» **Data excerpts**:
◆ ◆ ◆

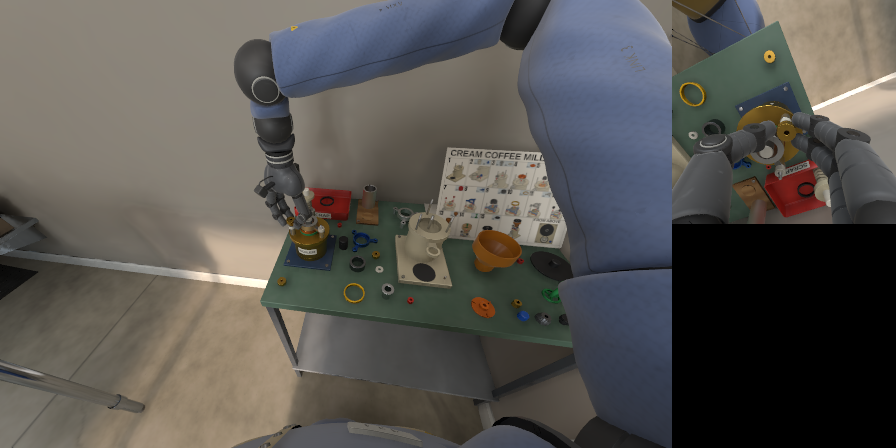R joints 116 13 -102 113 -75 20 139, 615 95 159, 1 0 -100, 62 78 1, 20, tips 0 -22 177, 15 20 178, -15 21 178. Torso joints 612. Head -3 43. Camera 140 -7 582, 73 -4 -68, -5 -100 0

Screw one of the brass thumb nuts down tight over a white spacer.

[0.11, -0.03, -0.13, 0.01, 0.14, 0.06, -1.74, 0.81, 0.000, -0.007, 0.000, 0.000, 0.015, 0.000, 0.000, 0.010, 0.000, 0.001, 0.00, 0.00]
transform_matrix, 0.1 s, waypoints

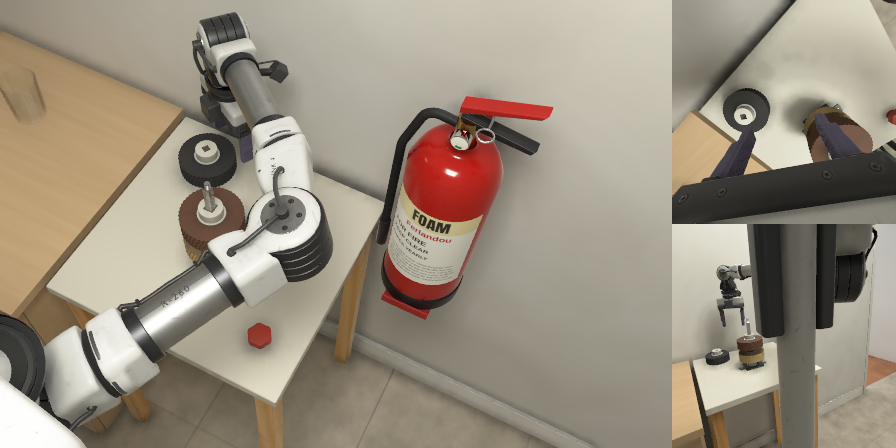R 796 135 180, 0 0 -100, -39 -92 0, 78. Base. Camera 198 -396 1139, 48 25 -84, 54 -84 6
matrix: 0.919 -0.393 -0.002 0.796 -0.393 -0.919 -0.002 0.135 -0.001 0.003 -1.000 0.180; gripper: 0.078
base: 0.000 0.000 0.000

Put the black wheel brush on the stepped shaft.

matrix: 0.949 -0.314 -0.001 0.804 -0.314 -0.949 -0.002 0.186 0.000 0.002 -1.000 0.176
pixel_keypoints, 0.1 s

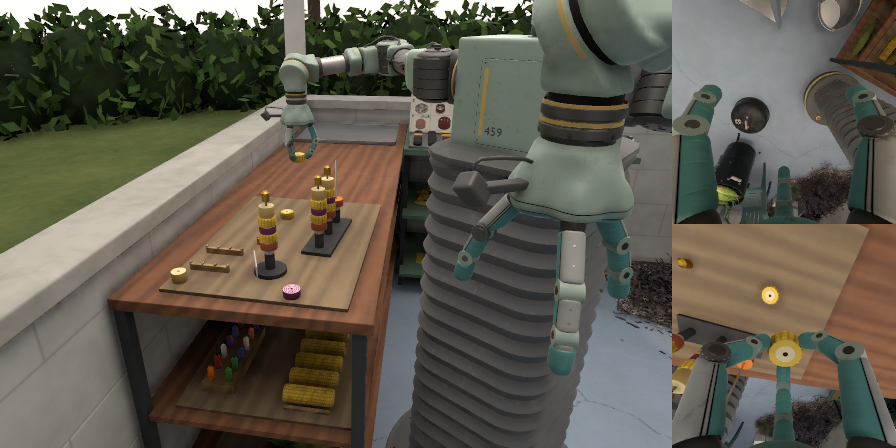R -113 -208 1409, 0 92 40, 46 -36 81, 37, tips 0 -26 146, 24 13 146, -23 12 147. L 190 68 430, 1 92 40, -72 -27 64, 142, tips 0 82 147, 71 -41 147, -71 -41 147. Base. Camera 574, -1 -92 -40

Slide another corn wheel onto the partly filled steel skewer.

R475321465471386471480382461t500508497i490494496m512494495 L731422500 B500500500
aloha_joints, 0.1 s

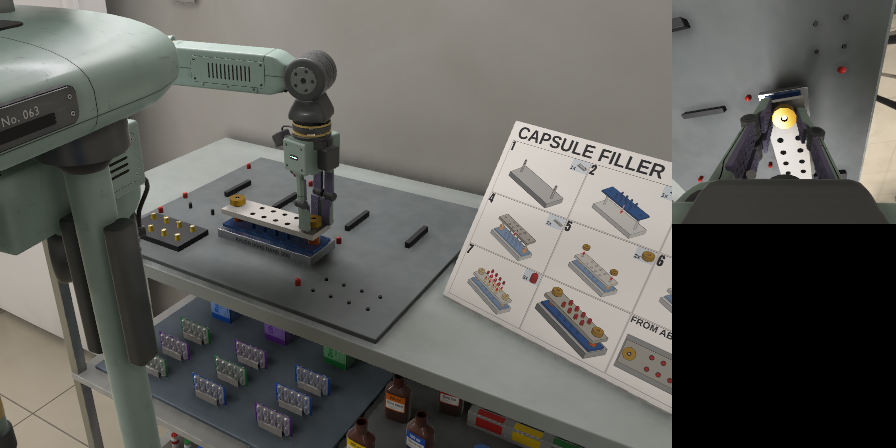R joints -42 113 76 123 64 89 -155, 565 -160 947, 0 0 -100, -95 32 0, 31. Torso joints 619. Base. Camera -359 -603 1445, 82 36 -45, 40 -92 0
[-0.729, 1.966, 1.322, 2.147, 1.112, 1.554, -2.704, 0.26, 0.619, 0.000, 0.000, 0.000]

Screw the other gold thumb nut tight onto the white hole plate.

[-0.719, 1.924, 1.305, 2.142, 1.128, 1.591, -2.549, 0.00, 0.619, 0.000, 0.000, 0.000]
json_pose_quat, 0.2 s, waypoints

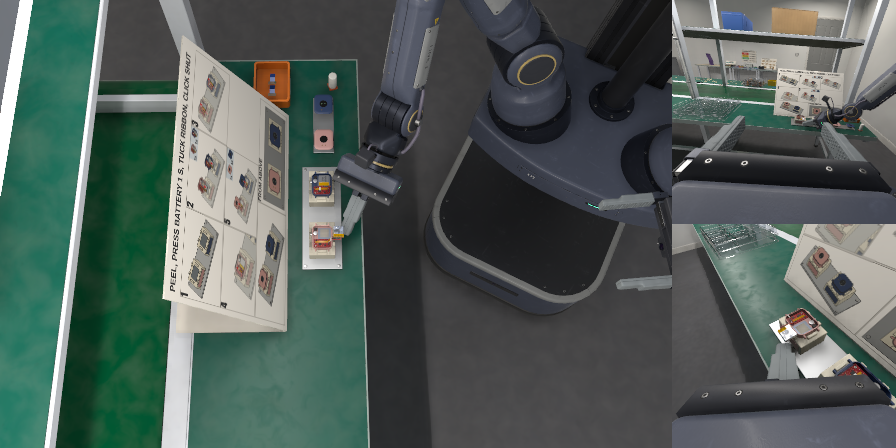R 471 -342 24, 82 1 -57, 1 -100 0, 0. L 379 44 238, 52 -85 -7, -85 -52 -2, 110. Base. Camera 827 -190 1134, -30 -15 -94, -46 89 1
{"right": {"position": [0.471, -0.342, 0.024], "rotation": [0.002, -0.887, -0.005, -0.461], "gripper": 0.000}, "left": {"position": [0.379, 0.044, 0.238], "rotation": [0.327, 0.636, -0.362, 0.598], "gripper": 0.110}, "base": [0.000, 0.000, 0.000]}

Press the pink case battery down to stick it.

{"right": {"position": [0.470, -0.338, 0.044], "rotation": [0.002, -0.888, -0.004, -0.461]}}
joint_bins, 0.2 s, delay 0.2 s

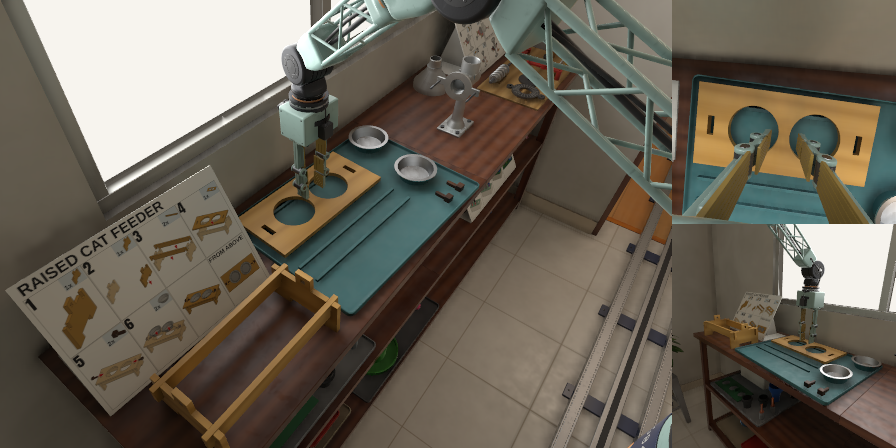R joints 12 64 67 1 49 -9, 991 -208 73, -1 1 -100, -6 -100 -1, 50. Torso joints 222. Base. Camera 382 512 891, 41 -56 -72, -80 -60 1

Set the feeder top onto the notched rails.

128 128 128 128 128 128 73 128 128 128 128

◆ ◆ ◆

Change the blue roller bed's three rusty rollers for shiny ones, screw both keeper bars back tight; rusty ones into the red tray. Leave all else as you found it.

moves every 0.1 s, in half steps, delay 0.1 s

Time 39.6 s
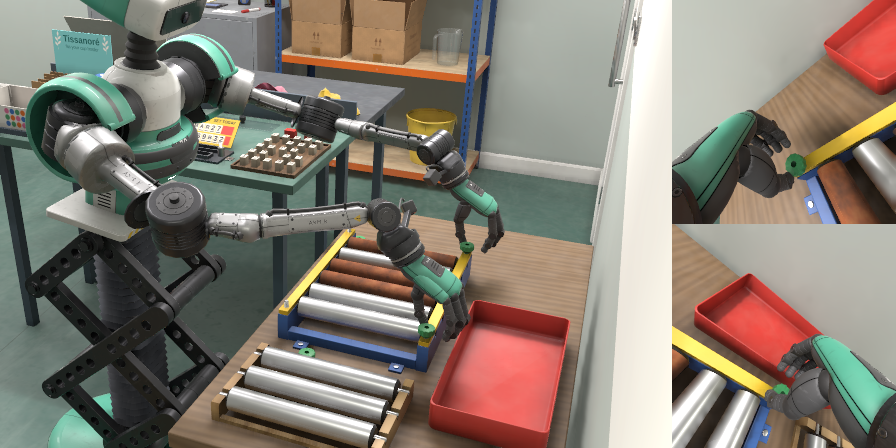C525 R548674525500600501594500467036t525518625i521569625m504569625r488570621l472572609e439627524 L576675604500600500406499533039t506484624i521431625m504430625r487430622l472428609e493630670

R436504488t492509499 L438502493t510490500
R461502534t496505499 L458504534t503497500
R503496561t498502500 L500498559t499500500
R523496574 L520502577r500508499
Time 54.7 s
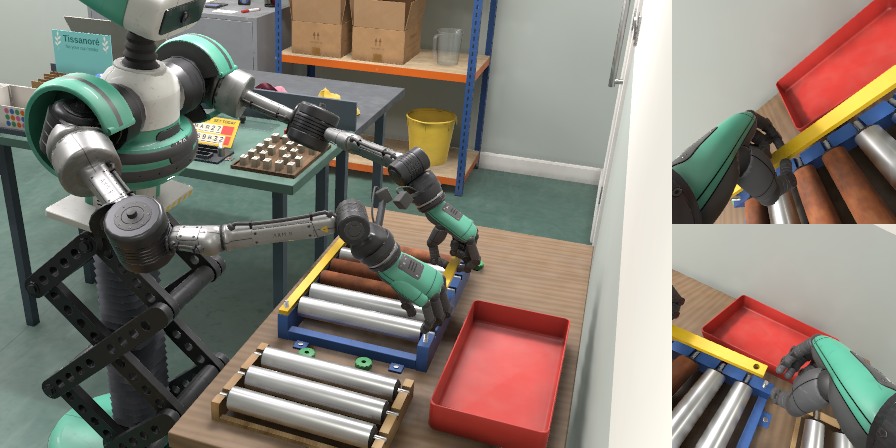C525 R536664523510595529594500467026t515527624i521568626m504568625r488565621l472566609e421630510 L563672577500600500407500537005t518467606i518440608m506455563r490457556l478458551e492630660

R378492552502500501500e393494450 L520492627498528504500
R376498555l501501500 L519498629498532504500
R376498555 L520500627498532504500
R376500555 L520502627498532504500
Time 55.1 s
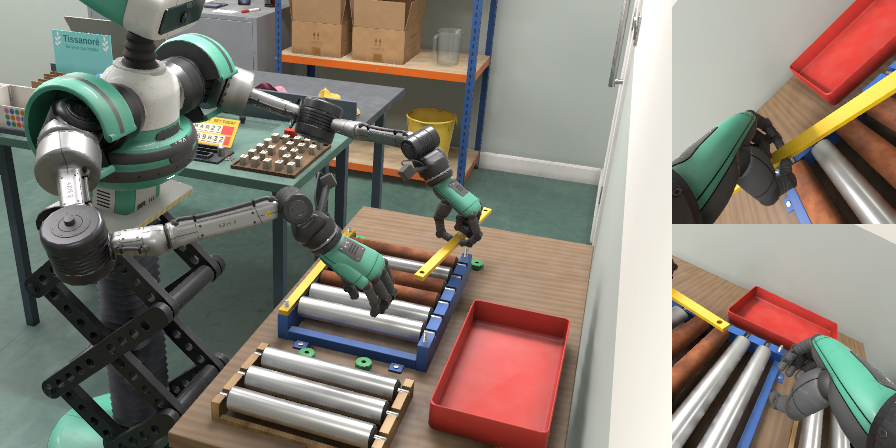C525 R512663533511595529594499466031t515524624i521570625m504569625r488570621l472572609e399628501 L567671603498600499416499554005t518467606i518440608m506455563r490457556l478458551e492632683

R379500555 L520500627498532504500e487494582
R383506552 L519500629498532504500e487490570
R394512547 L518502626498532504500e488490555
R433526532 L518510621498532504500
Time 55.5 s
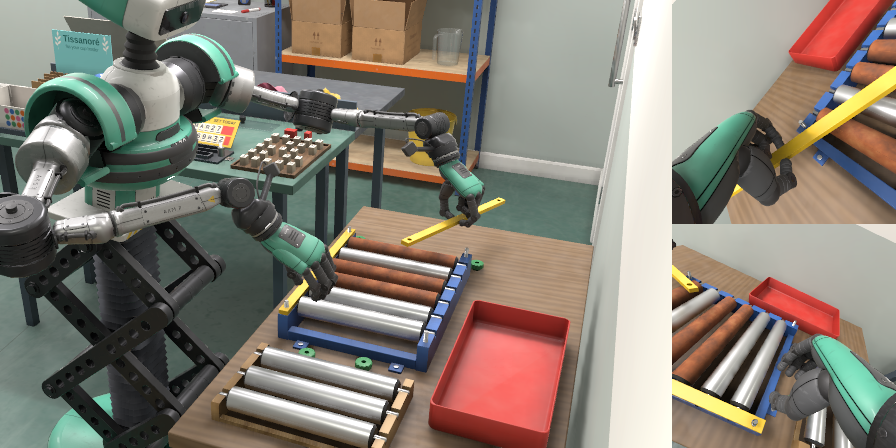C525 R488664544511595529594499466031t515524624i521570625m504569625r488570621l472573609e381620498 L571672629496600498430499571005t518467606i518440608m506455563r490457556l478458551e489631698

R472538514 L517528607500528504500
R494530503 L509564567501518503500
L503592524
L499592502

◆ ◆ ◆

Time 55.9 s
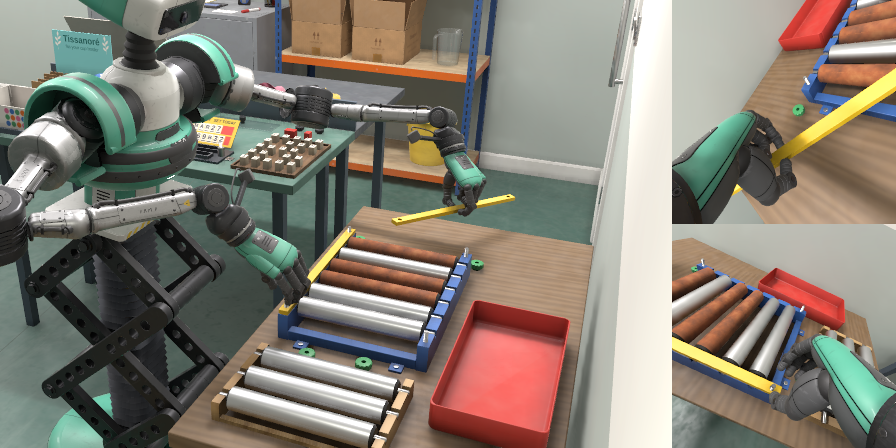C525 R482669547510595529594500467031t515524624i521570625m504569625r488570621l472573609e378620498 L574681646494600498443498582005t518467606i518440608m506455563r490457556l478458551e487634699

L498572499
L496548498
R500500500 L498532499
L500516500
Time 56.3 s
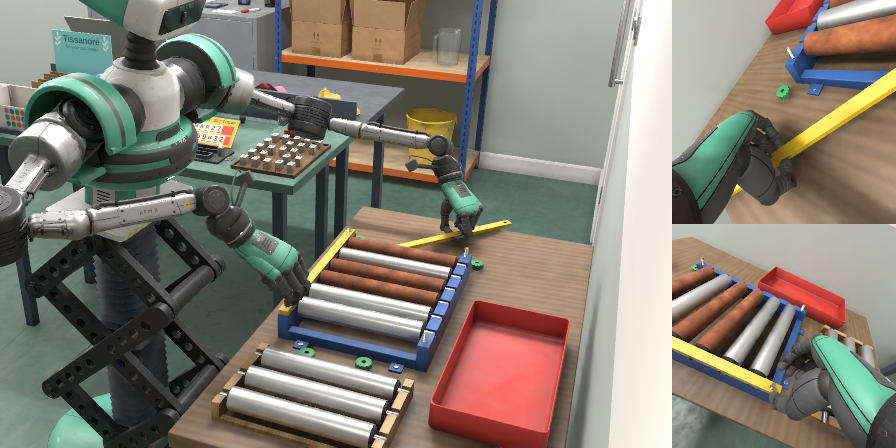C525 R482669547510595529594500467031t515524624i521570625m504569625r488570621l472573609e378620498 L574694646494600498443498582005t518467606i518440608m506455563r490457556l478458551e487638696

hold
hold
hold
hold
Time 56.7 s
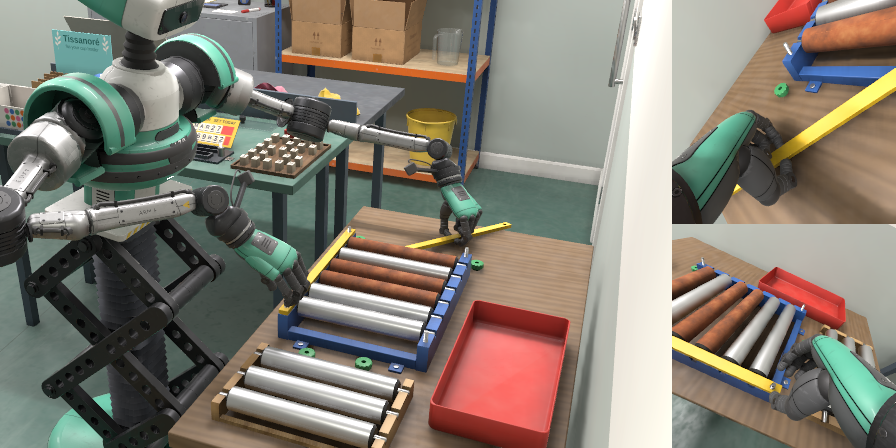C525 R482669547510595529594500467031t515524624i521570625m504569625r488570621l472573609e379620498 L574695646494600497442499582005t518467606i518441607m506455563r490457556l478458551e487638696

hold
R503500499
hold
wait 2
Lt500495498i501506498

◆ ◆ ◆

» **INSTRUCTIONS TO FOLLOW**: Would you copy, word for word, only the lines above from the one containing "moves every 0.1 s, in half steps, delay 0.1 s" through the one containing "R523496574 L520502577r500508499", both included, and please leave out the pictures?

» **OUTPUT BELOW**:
moves every 0.1 s, in half steps, delay 0.1 s

Time 39.6 s
C525 R548674525500600501594500467036t525518625i521569625m504569625r488570621l472572609e439627524 L576675604500600500406499533039t506484624i521431625m504430625r487430622l472428609e493630670

R436504488t492509499 L438502493t510490500
R461502534t496505499 L458504534t503497500
R503496561t498502500 L500498559t499500500
R523496574 L520502577r500508499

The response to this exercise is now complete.